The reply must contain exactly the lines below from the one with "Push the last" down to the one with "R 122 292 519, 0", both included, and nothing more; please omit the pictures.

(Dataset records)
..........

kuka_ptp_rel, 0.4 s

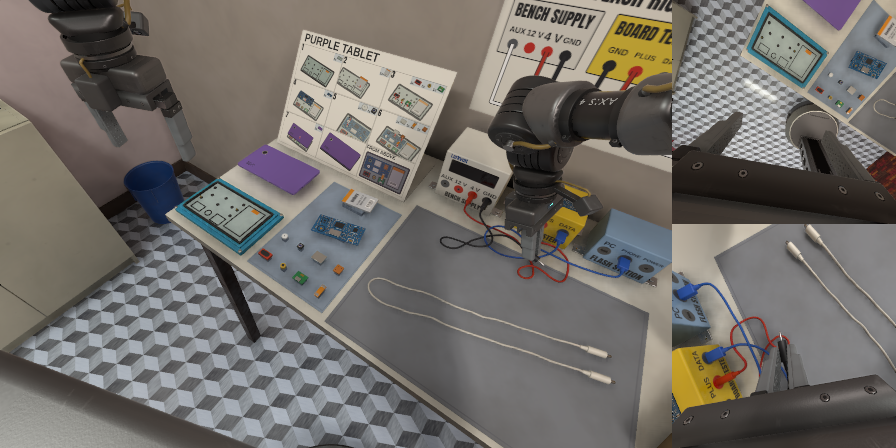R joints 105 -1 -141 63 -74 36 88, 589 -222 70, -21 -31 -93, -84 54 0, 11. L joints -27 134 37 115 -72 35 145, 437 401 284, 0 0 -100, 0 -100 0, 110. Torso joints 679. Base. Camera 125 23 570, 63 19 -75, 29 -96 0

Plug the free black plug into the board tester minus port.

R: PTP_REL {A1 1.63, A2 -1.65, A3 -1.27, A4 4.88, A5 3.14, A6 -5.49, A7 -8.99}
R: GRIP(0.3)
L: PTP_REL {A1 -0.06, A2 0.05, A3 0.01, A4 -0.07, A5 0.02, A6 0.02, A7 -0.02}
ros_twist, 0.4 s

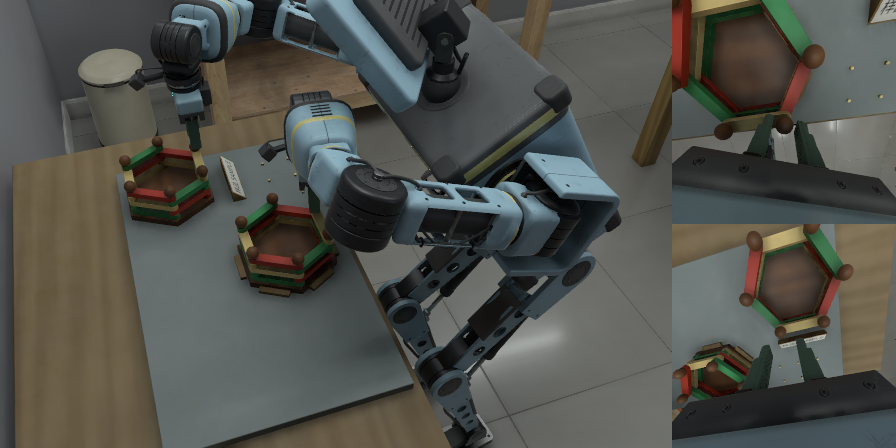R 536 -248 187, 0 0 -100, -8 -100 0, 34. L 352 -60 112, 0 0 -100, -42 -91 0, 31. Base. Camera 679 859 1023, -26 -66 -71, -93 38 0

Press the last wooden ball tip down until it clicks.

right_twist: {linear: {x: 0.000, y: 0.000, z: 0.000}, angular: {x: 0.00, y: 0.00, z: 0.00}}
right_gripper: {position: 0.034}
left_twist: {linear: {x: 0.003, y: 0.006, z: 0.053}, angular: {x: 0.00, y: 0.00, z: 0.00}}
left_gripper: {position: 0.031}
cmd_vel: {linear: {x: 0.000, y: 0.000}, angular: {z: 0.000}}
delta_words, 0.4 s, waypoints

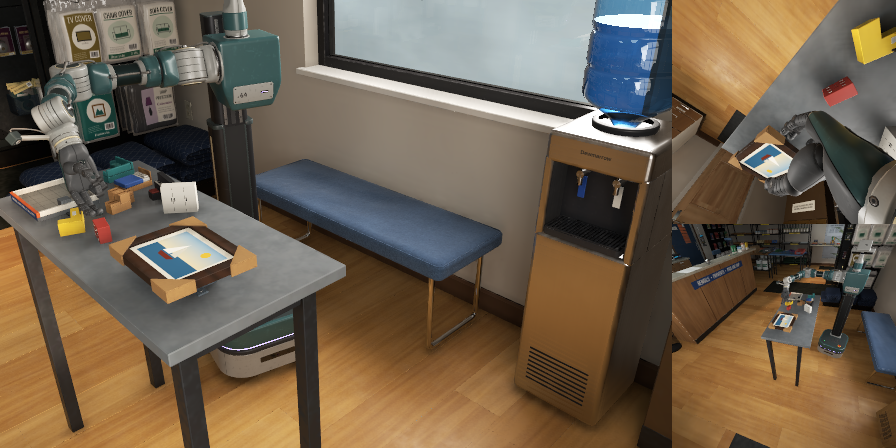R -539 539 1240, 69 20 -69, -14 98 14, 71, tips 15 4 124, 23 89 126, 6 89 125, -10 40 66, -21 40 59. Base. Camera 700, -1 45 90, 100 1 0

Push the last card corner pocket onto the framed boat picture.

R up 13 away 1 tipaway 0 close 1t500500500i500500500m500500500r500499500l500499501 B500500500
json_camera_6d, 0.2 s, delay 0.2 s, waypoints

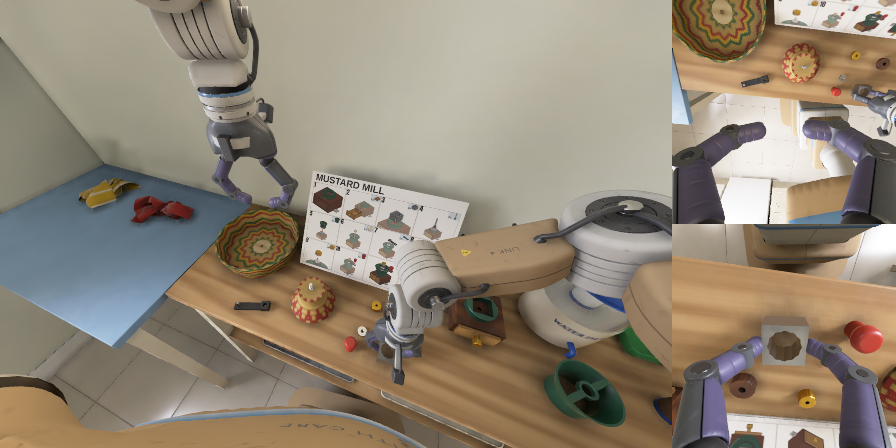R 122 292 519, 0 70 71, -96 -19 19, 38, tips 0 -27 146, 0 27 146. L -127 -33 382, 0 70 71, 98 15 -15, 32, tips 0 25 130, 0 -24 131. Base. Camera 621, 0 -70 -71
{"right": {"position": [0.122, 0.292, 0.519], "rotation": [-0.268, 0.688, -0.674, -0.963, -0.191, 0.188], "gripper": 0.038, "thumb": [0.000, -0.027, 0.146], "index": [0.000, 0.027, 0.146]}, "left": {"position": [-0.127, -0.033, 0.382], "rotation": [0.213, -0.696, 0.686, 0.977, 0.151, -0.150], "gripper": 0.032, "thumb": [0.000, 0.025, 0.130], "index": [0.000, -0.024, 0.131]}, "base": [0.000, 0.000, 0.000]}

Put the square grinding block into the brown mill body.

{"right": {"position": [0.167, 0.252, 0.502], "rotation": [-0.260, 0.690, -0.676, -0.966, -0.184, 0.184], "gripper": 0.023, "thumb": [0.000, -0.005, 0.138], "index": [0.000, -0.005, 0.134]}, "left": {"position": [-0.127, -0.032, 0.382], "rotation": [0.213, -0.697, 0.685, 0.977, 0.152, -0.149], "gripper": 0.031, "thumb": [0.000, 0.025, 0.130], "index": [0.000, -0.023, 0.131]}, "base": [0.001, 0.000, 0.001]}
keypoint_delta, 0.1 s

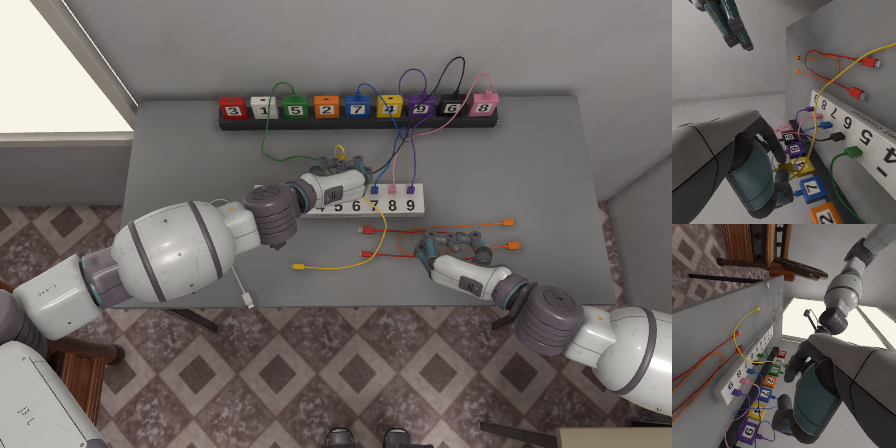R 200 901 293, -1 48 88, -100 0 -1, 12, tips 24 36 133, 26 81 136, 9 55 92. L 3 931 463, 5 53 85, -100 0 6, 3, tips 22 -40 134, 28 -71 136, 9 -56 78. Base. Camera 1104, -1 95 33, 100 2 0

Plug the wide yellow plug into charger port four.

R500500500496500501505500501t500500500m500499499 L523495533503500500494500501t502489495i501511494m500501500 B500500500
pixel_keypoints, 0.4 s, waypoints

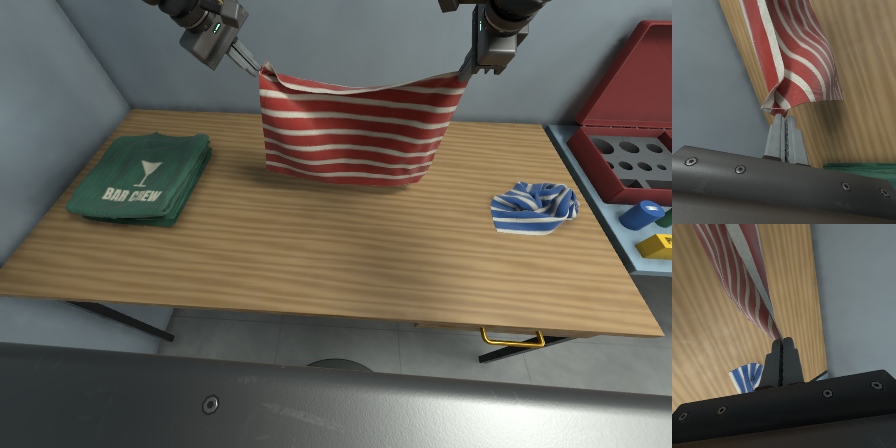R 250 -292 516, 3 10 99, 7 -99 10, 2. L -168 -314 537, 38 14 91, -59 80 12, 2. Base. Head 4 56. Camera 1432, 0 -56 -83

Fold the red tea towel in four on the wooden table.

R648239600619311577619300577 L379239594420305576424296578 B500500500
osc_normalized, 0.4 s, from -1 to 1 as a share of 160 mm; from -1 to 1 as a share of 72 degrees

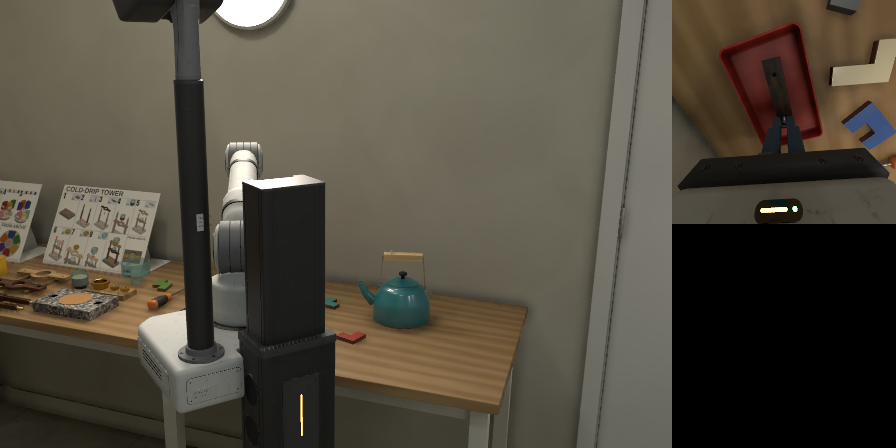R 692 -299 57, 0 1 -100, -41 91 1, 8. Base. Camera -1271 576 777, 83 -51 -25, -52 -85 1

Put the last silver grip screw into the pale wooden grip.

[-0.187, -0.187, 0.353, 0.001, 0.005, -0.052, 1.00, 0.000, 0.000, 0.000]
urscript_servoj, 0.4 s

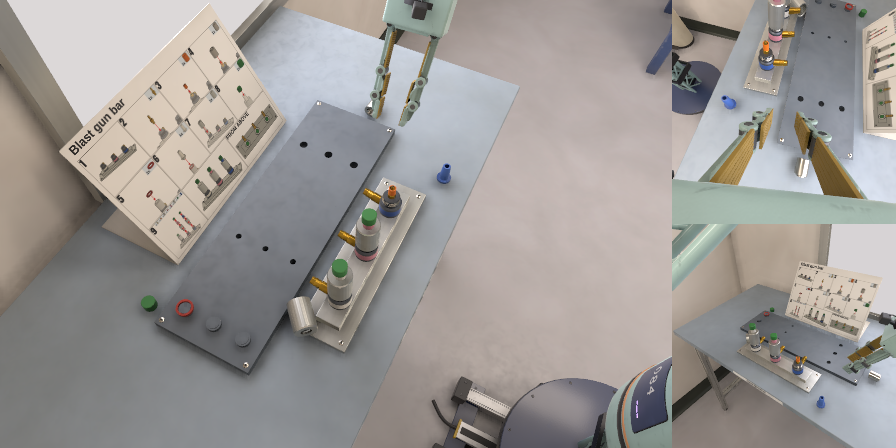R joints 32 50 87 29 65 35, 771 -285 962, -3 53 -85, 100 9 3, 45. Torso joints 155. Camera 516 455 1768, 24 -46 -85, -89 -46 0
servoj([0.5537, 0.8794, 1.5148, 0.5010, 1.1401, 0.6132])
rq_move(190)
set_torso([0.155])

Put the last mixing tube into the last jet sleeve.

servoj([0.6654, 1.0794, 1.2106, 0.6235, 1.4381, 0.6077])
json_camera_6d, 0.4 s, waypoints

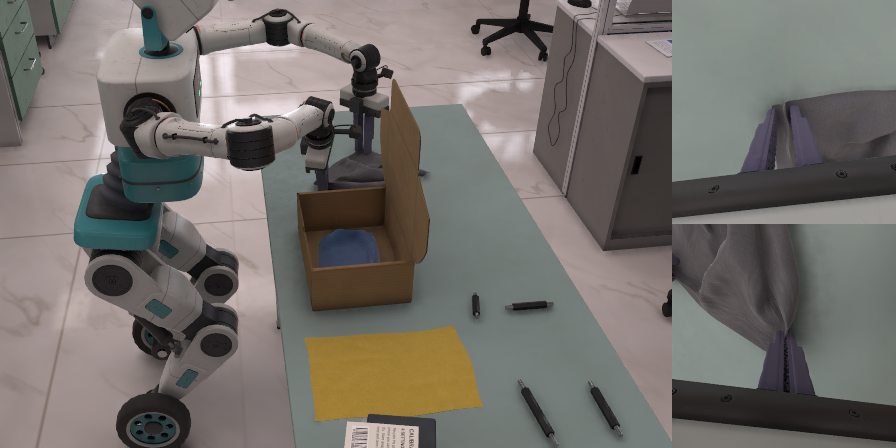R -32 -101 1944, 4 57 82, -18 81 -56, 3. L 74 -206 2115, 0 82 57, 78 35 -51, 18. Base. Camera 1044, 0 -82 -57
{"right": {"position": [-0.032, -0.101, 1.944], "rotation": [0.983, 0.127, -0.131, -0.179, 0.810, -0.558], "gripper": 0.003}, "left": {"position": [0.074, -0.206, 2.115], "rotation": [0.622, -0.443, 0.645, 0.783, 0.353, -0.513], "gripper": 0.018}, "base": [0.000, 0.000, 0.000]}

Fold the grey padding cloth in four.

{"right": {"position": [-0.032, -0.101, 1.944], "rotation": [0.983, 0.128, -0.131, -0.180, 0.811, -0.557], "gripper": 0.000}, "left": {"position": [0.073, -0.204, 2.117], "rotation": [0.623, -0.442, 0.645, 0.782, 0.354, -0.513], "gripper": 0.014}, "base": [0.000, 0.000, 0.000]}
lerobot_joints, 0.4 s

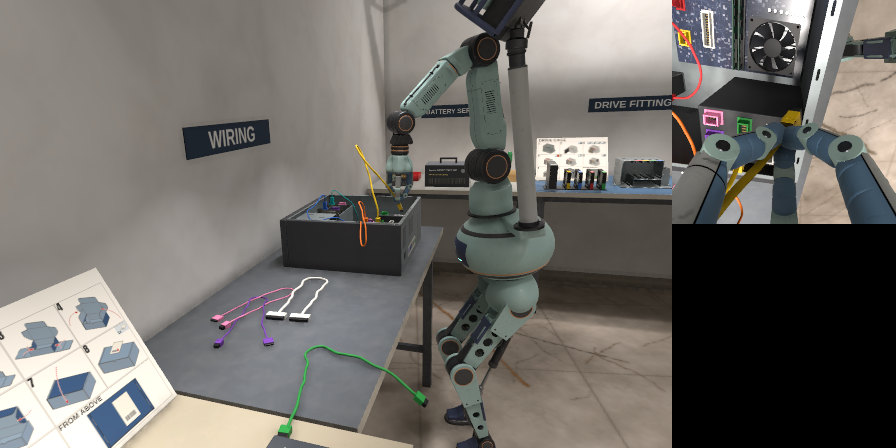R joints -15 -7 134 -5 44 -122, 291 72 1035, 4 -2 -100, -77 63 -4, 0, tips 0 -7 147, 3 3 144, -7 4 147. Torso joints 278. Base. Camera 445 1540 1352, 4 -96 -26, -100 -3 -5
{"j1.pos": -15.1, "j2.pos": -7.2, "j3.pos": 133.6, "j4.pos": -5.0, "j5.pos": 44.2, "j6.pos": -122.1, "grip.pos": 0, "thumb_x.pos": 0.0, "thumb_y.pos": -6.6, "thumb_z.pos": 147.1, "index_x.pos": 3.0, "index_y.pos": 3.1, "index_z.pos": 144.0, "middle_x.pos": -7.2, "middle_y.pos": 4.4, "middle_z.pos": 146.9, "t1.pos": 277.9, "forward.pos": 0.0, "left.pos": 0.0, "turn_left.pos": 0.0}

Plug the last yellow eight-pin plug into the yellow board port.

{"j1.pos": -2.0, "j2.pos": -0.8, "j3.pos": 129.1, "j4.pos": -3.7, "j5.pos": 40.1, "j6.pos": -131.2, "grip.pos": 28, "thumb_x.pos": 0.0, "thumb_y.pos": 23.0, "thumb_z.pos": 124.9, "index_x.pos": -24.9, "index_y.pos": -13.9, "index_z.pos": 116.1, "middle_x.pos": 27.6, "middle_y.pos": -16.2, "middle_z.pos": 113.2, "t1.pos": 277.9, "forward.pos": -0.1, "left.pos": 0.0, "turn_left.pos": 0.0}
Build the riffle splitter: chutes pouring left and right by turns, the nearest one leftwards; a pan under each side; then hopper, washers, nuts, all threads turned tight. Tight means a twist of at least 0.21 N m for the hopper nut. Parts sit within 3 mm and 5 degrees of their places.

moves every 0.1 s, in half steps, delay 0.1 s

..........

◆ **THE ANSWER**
Push the last card corner pocket onto the framed boat picture.

R up 13 away 1 tipaway 0 close 1t500500500i500500500m500500500r500499500l500499501 B500500500
json_camera_6d, 0.2 s, delay 0.2 s, waypoints

R 122 292 519, 0 70 71, -96 -19 19, 38, tips 0 -27 146, 0 27 146. L -127 -33 382, 0 70 71, 98 15 -15, 32, tips 0 25 130, 0 -24 131. Base. Camera 621, 0 -70 -71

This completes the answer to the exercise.